I have a perl script from within which I need to execute a simple perl one-liner on a remote host:
ssh 192.168.1.1 "perl -pi.bup -e 's/^(\s+?kernel)(.*)(?<!audit=1)$/$1$2 audit=1/' /etc/grub.conf"  This simply adds "audit=1" to the end of each kernel line in /etc/grub.conf if it does not already exist. 
The one-liner works just fine when run directly on the host, but not when executed via ssh from within another perl script.

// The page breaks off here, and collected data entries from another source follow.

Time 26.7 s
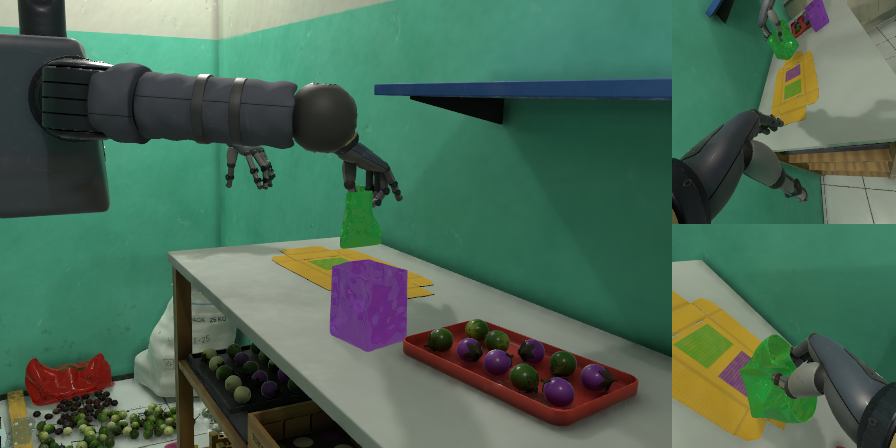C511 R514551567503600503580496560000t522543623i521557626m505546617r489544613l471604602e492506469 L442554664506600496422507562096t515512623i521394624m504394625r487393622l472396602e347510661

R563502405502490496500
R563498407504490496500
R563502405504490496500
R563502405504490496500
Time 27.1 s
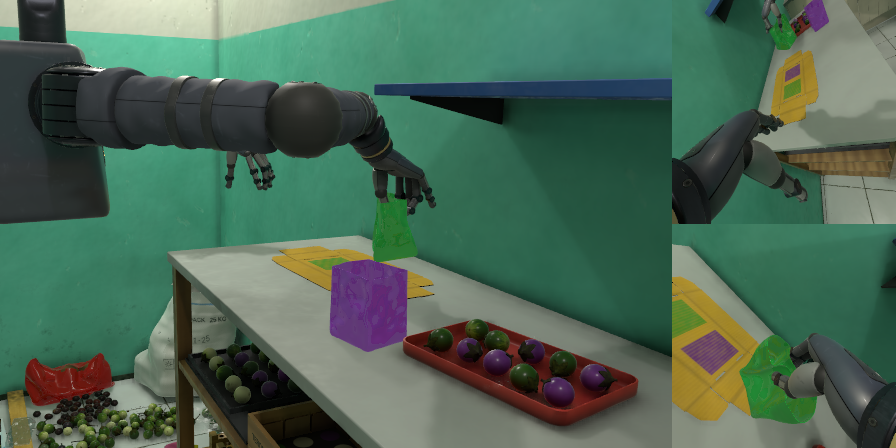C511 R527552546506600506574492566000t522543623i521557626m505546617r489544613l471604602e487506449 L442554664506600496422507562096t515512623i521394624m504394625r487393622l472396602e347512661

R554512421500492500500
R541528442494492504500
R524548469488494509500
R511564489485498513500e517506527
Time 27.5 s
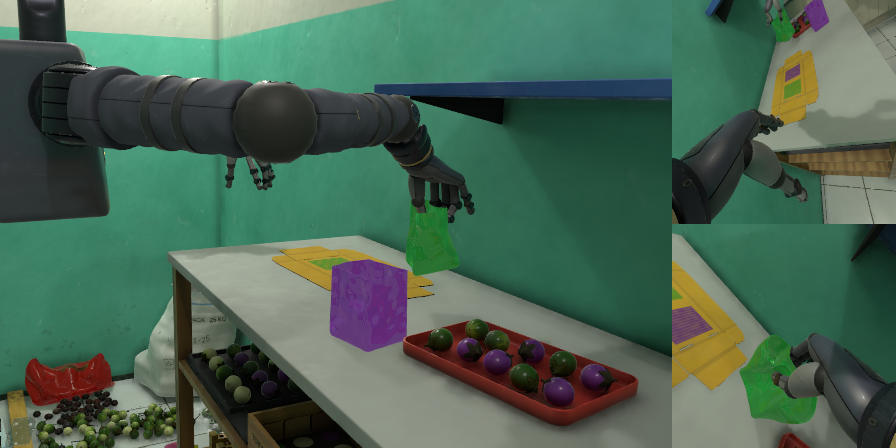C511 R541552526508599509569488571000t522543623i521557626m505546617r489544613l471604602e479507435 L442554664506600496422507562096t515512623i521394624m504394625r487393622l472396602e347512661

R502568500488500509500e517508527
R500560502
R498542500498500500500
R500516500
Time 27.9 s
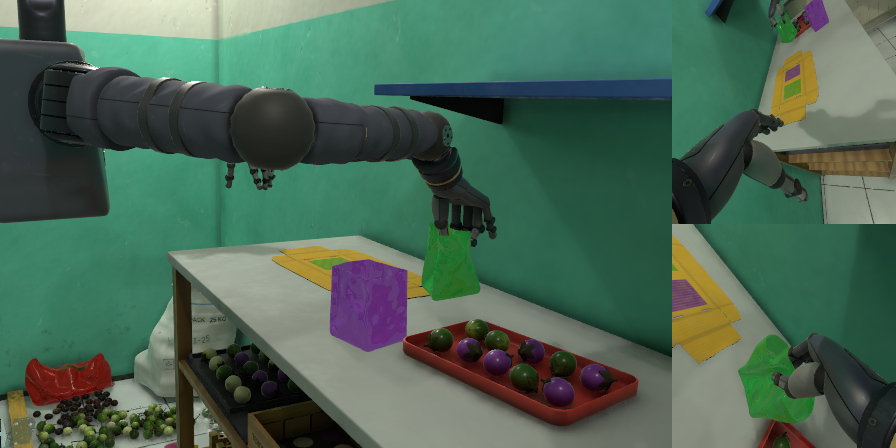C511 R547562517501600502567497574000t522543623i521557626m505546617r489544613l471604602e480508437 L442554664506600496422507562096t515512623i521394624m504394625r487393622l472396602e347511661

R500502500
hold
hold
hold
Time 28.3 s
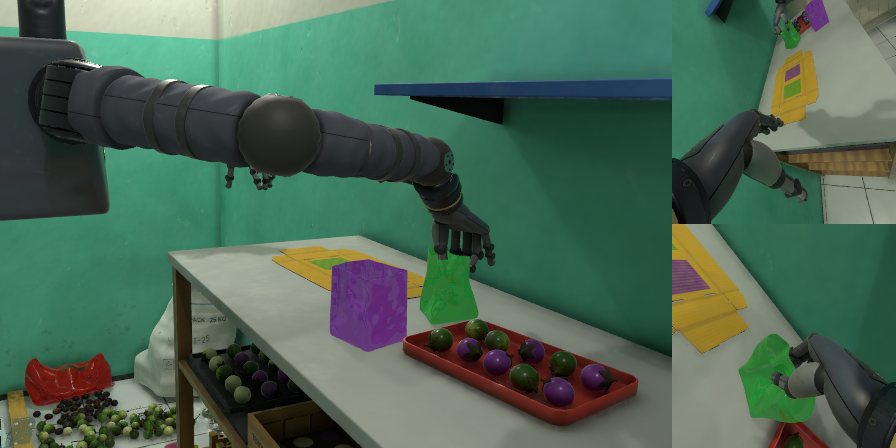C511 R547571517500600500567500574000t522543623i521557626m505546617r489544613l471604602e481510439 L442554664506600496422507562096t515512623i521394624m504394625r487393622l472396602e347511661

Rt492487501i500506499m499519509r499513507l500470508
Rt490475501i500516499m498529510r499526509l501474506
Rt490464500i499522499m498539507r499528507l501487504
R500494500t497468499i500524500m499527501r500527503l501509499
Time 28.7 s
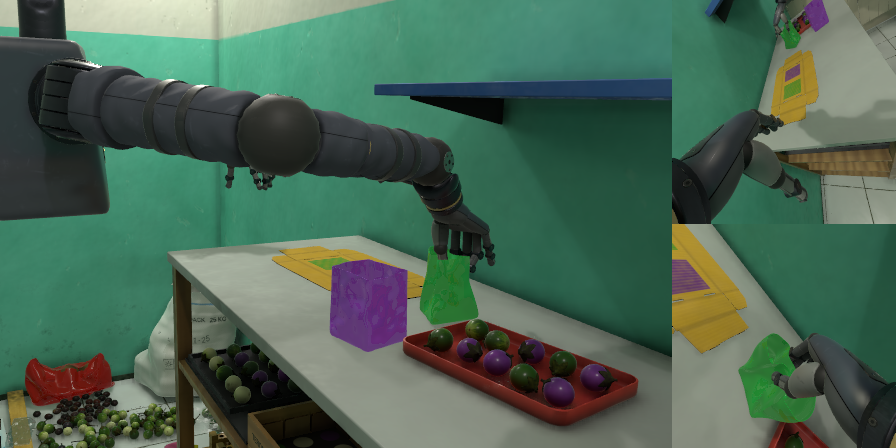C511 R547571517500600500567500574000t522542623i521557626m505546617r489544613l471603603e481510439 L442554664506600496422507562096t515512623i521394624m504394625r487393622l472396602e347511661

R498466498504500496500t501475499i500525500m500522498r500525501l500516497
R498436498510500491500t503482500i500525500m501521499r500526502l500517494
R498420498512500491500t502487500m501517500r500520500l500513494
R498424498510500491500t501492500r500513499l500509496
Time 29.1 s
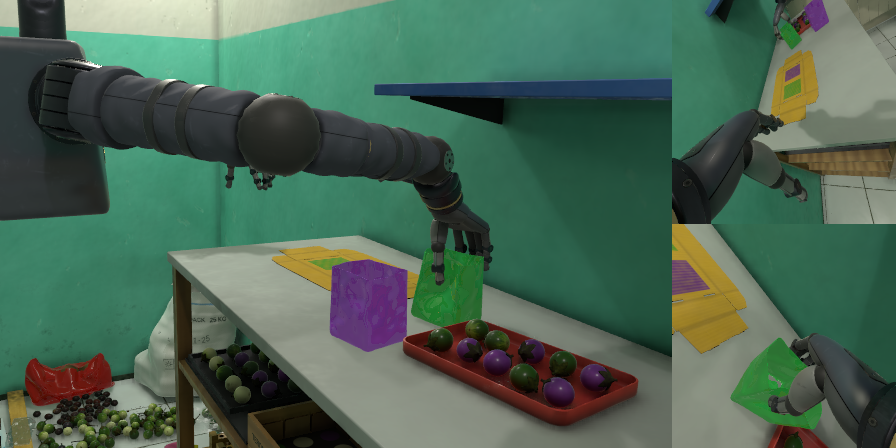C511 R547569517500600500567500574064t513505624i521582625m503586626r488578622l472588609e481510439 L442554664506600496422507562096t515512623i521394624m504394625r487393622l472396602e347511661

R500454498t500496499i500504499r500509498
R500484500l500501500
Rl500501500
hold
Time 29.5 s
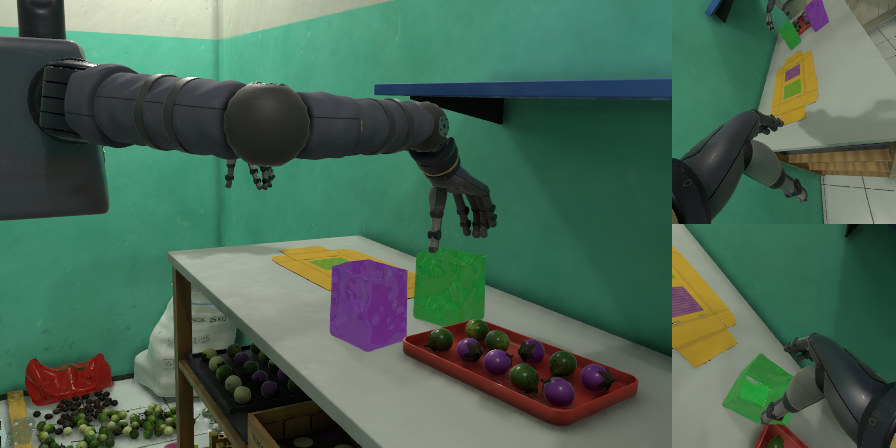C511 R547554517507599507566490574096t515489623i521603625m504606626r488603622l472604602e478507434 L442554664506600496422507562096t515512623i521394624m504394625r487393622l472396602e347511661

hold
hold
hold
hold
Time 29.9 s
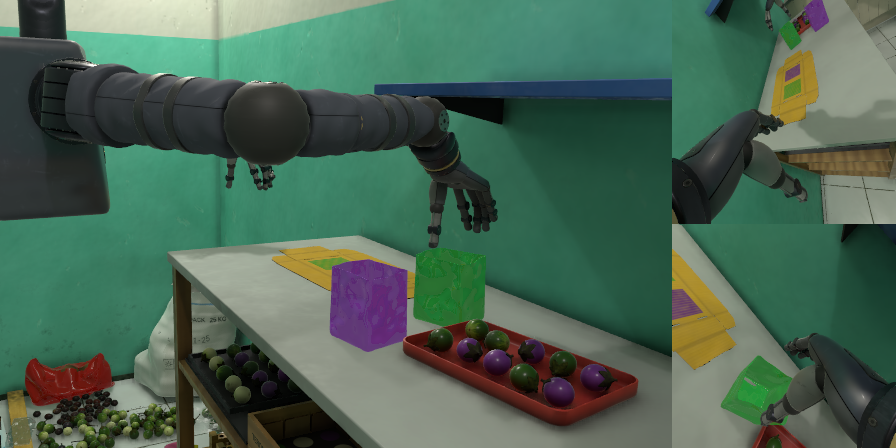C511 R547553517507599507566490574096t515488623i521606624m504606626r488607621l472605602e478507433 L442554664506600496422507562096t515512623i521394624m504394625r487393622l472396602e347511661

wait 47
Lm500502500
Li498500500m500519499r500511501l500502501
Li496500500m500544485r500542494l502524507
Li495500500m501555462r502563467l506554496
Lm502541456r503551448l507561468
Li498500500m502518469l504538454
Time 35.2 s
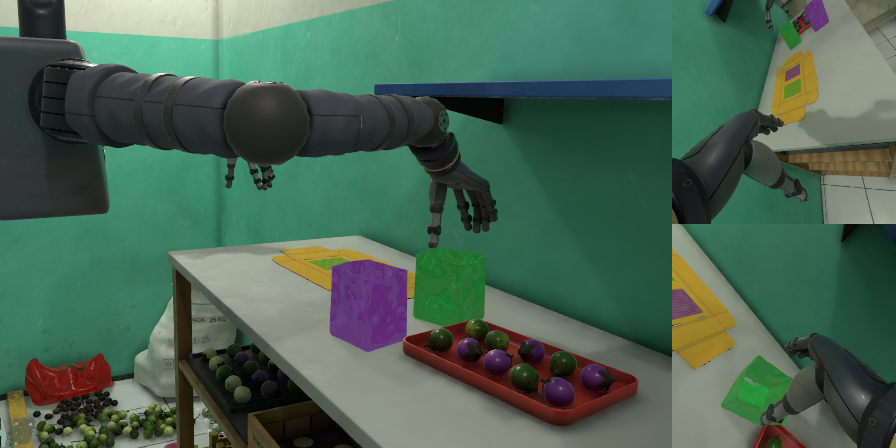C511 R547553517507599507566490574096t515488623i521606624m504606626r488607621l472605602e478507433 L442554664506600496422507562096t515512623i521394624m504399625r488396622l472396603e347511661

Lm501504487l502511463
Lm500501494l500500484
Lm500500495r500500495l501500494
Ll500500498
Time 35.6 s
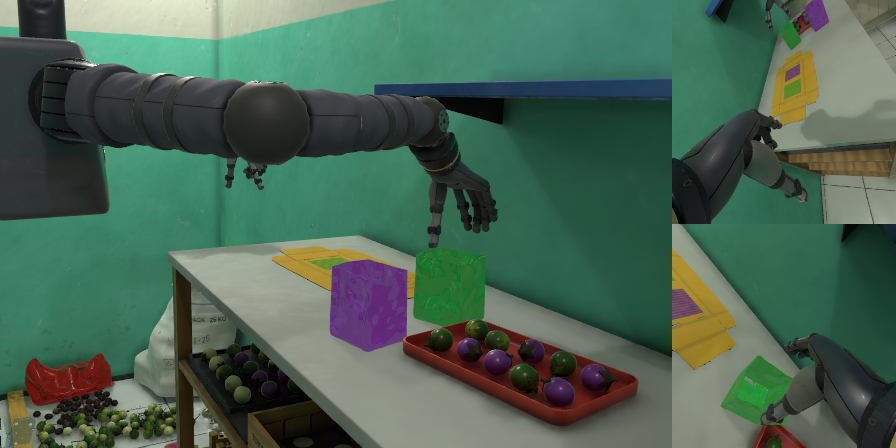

I have tried to escape all dollar signs with one or more backslashes and I have also tried to escape the backslash in "\s", but nothing I do seems to work.
Note I do not want to copy a script to the remote host and then execute it - I would like to do it using the ssh command directly.
How to properly escape this so that it works?
-- Update 9/9/2015 to show exactly what I am doing in the perl script:
sub SomeMethod { &RunCommand($host, "perl -pi.bup -e \'s/^(\s+?kernel)(.*)(?<!audit=1)\$/\$1\$2 audit=1/\' /etc/grub.conf"); } sub RunCommand { my ($server, $command) = @_; my $commandOutput = ""; if ($server ne "") { $command = "ssh $server \"$command\""; } $commandOutput = `$command`; print $commandOutput; if (($? >> 8) != 0) { &LogMessage ("$command failed:\n\n$commandOutput"); return $commandOutput; } return $commandOutput; }  -- Update #2, using system instead of back-ticks:
system 'ssh', $host, 'perl', '-pi.bup', '-e', 's/^(\s+?kernel)(.*)(?<!audit=1)$/$1$2 audit=1/', '/etc/grub.conf'; bash: -c: line 0: syntax error near unexpected token `(' bash: -c: line 0: `perl -pi.bup -e s/^(\s+?kernel)(.*)(?<!audit=1)$/$1$2 audit=1/ /etc/grub.conf'  Ok, I can use system here, but how to properly escape it??